The lawsuit was filed by Rana Terry, administrator of her sister Denice Hayes’ estate, who claims her sister took Tylenol Extra Strength in August 2010, and followed the instructions on the medicine’s label. Later that month, Hayes went to the emergency room with severe liver damage and died a week later.
Terry alleges that Johnson & Johnson and McNeill knew acetaminophen, the active ingredient in Tylenol, was unreasonably dangerous yet the companies failed to warn consumers of the risks. Terry’s lawsuit claims negligent design defect, breach of express warranty, and fraud.

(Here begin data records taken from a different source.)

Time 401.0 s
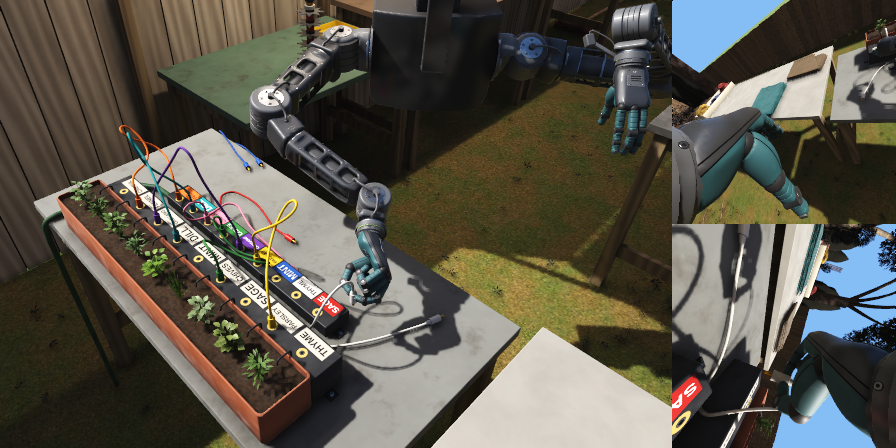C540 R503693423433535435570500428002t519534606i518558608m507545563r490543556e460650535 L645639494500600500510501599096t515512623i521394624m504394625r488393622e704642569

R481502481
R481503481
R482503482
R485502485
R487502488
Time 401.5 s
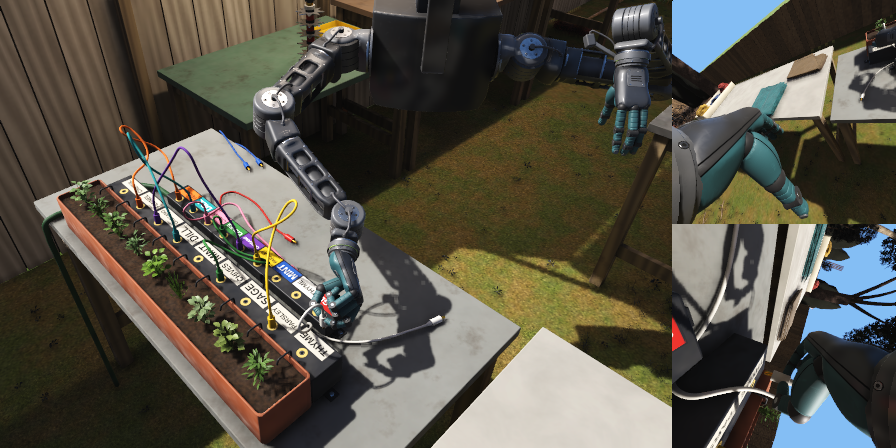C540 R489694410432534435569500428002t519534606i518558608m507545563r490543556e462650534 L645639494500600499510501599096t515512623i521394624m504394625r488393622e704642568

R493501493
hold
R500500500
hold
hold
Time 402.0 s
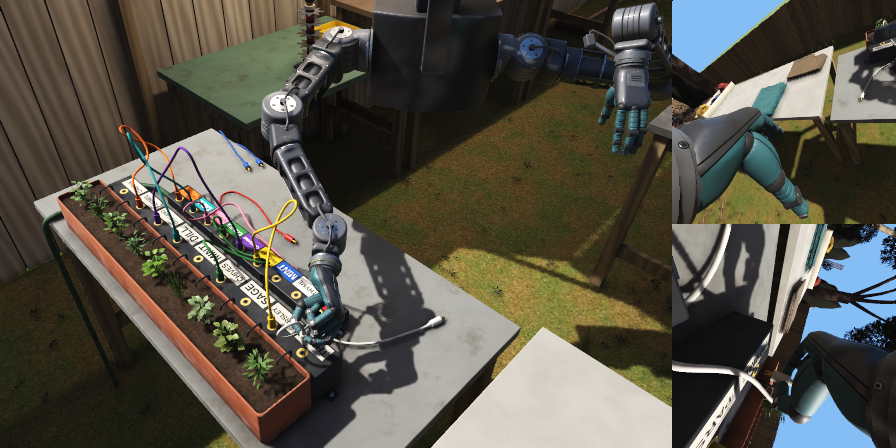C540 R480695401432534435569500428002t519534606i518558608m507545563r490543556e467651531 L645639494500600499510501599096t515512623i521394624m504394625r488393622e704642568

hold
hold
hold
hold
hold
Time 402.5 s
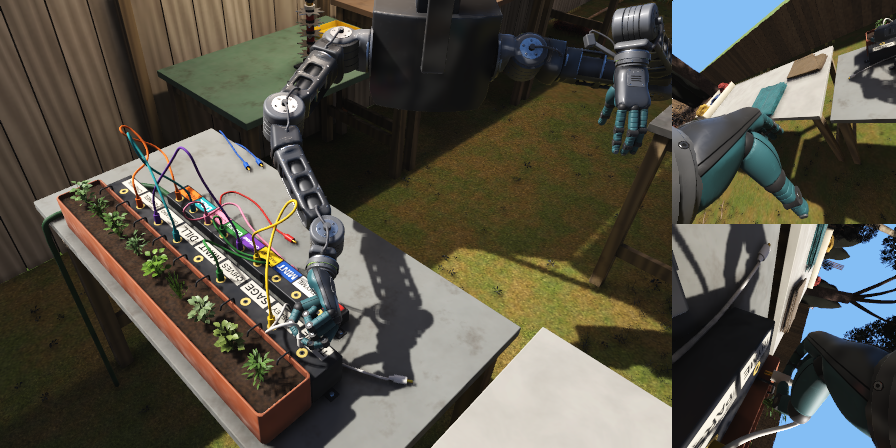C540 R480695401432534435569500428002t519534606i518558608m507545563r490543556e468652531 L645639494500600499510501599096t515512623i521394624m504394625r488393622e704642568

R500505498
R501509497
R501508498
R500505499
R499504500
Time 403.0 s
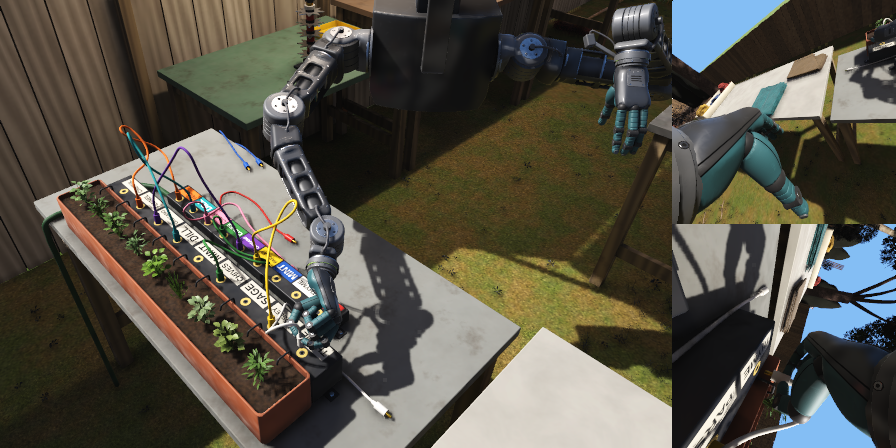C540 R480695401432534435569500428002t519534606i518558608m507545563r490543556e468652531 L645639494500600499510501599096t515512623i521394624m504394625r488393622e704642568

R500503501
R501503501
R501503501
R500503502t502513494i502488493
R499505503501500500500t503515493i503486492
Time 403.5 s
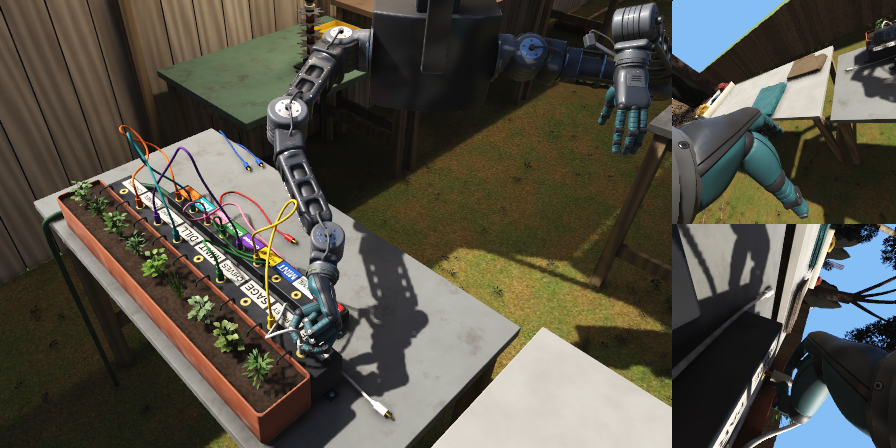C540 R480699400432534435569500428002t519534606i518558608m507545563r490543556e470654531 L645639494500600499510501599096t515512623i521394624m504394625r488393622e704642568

Terry’s lawsuit is among 27 that were centralized in the Eastern District of Pennsylvania in April 2013. Johnson & Johnson and its subsidiaries McNeill-PPC Inc. and McNeill Consumer Healthcare, as well as pharmaceutical manufacturers Perrigo Inc. and Novartis Corp., fought against centralization, arguing that the cases would all turn on facts that were specific to individual plaintiffs. However, the U.S. Judicial Panel on Multidistrict Litigation in denying the request said “almost all injury litigation involves questions of causation that are case- and plaintiff-specific.”